Trainee Assignments: Technical Tasks

Task 1: The Flood Simulation

The system includes a controllable seaLevel parameter that defines the global water height.

The task is to increase this value until only the highest peaks of the terrain remain above water. This simulates a flooding scenario where terrain is progressively submerged.

While doing this, observe how vertex coloring behaves at the boundary between land and water. The key question is whether shoreline colors dynamically follow the water surface or remain fixed to static height thresholds. This determines whether the system is truly reactive or precomputed.


Task 2: Tidal Frequency Modification

Inside the animation loop, the wave update logic includes a frequency multiplier that controls spatial wave density.

The task is to change this value from 0.05 to 0.5 and observe the result.

Increasing frequency compresses wave spacing, creating a choppy, small-scale water surface. Lower frequency produces large, slow undulations that feel more like deep ocean behavior. This demonstrates how frequency directly controls perceived environmental scale in procedural rendering systems.

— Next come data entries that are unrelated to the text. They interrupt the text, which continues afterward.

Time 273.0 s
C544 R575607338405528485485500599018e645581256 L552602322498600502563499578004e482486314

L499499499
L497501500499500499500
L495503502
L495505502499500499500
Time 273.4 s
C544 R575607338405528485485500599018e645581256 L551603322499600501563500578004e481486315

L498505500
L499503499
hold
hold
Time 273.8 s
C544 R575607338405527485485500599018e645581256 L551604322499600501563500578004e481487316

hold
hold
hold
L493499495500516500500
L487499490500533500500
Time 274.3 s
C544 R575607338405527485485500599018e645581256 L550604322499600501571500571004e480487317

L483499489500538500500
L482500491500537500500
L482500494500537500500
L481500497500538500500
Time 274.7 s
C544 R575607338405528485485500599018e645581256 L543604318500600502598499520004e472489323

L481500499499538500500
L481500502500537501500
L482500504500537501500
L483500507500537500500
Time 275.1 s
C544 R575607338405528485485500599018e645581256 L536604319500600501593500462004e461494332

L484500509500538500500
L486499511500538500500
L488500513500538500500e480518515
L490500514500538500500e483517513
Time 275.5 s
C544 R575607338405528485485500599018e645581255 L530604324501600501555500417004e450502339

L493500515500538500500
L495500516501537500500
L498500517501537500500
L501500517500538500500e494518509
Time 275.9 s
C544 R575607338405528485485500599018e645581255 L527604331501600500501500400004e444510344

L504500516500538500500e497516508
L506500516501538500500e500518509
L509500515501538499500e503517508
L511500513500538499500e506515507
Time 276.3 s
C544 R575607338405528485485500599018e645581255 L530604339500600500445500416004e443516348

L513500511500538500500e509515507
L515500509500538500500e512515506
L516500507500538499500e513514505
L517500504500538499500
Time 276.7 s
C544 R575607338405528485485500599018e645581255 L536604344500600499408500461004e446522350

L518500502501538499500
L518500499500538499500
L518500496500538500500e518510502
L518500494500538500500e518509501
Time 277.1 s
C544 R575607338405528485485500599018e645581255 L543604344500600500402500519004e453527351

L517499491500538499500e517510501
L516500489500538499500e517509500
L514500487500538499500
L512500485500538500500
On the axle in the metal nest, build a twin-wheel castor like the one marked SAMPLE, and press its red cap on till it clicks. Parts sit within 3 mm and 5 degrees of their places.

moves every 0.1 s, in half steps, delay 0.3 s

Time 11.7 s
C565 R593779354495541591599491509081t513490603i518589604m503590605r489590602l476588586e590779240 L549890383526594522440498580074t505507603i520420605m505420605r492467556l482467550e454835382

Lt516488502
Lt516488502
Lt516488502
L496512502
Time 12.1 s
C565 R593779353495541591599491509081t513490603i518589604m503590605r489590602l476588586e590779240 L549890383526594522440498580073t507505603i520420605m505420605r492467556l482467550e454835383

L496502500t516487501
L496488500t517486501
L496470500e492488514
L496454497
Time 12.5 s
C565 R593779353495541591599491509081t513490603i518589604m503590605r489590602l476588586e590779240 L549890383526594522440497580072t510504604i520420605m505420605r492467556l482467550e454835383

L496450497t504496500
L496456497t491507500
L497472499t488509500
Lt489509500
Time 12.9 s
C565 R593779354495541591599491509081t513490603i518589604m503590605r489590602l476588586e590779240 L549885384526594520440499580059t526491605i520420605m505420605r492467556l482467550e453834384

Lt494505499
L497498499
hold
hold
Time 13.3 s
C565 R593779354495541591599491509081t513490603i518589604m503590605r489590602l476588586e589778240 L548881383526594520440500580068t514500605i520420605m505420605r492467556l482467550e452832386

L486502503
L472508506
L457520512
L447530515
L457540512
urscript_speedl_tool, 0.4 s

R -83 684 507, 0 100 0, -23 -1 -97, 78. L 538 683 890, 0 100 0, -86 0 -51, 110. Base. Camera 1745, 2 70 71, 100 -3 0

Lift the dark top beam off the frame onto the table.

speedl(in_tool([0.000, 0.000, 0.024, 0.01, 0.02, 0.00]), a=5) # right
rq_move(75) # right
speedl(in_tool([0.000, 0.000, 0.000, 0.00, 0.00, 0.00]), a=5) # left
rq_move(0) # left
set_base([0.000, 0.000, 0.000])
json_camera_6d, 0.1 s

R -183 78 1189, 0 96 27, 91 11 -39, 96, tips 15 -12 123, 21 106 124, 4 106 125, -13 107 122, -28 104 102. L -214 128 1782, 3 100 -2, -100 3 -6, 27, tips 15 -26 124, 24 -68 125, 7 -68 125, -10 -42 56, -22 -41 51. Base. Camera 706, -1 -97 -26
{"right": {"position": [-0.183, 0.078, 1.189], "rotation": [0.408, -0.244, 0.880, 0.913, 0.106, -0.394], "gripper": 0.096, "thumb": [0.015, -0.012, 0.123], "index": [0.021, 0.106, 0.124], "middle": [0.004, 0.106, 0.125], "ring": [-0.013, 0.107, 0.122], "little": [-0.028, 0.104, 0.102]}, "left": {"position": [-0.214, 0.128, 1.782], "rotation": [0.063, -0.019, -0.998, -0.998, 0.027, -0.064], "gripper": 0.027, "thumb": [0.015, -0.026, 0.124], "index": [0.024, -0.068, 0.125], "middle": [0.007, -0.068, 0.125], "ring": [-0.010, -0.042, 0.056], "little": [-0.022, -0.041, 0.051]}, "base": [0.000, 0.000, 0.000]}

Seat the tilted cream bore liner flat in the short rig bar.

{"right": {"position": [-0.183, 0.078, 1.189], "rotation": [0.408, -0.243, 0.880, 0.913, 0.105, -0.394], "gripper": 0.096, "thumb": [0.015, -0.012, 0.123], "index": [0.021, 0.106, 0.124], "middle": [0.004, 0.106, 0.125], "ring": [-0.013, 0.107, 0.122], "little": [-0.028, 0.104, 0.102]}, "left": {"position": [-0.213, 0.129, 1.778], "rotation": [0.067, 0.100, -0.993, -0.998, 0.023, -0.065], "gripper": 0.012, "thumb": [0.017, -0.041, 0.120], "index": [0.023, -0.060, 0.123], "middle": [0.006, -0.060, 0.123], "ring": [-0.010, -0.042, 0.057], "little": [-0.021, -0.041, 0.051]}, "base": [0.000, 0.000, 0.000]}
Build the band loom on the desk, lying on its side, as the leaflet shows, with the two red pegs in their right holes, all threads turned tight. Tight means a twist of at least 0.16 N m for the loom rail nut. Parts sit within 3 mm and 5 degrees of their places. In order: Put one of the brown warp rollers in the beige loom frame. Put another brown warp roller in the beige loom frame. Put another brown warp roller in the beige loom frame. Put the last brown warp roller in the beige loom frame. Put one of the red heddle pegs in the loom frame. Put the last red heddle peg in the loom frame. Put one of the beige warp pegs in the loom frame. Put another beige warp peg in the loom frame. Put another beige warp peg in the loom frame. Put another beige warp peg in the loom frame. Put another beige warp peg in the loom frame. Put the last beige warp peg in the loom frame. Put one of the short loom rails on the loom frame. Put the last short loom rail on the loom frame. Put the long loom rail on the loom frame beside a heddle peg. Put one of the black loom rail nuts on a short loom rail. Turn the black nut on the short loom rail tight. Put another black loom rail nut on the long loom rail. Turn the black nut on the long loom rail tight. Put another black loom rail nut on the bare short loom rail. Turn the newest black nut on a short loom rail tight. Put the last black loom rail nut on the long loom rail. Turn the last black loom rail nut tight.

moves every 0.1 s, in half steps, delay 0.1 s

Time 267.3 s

Assessment Questions: Hydrology Logic

Question 1: Transparency vs Transmission

In physically based rendering systems such as MeshPhysicalMaterial, opacity and transmission represent fundamentally different optical behaviors.

Opacity simply reduces visibility by fading pixels, while transmission simulates the actual passage of light through a medium. Transmission accounts for refraction, scattering, and internal light transport, making it essential for realistic water rendering where light bends and diffuses through liquid volumes rather than simply disappearing.


Question 2: The STL Export Conflict

When exporting terrain for 3D printing, the sea layer is typically excluded because it violates manifold geometry requirements.

3D printers require watertight meshes without internal planes that do not contribute to solid volume. A floating sea surface introduces non-manifold geometry, which breaks slicing algorithms. Therefore, only the terrain mesh is exported, ensuring structural consistency and printable geometry.


Question 3: Vertex Interaction and Sediment Simulation

The seaLevel value can be used not only for visualization but also for terrain modification. When vertices fall below sea level, they can be gradually adjusted upward or flattened to simulate sediment deposition.

This creates a feedback loop where underwater terrain slowly levels out over time, mimicking natural sediment accumulation processes found in real-world hydrology systems.


Advanced Challenge: Dynamic Coastlines

In most basic systems, coastal shading is based on fixed height thresholds. However, this approach fails when sea level becomes dynamic.

The challenge is to compute coastal zones relative to the current seaLevel value rather than static terrain height ranges. Instead of hardcoding values, the system must evaluate each vertex in real time based on its distance from the evolving water surface.

Conceptual Approach

A dynamic coastal zone can be defined as:

  • Vertices near seaLevel ± a small offset range
  • Continuously recalculated as seaLevel changes

This produces a moving shoreline that adapts in real time.

Implementation Strategy

Rather than storing fixed height bands, the shader or CPU logic should compute:

  • Absolute difference between vertex height and seaLevel
  • Apply gradient-based blending for coastal shading

This ensures that beaches "follow" the water level dynamically, enabling fully responsive environmental transitions without hardcoded terrain values.


Final Insight

Hydrology systems in 3D engines are not just visual effects but dynamic classification systems. By combining height thresholds, trigonometric wave motion, and relative shading logic, it becomes possible to simulate fully responsive ocean-terrain interactions where coastlines, waves, and sediment behavior evolve continuously in real time.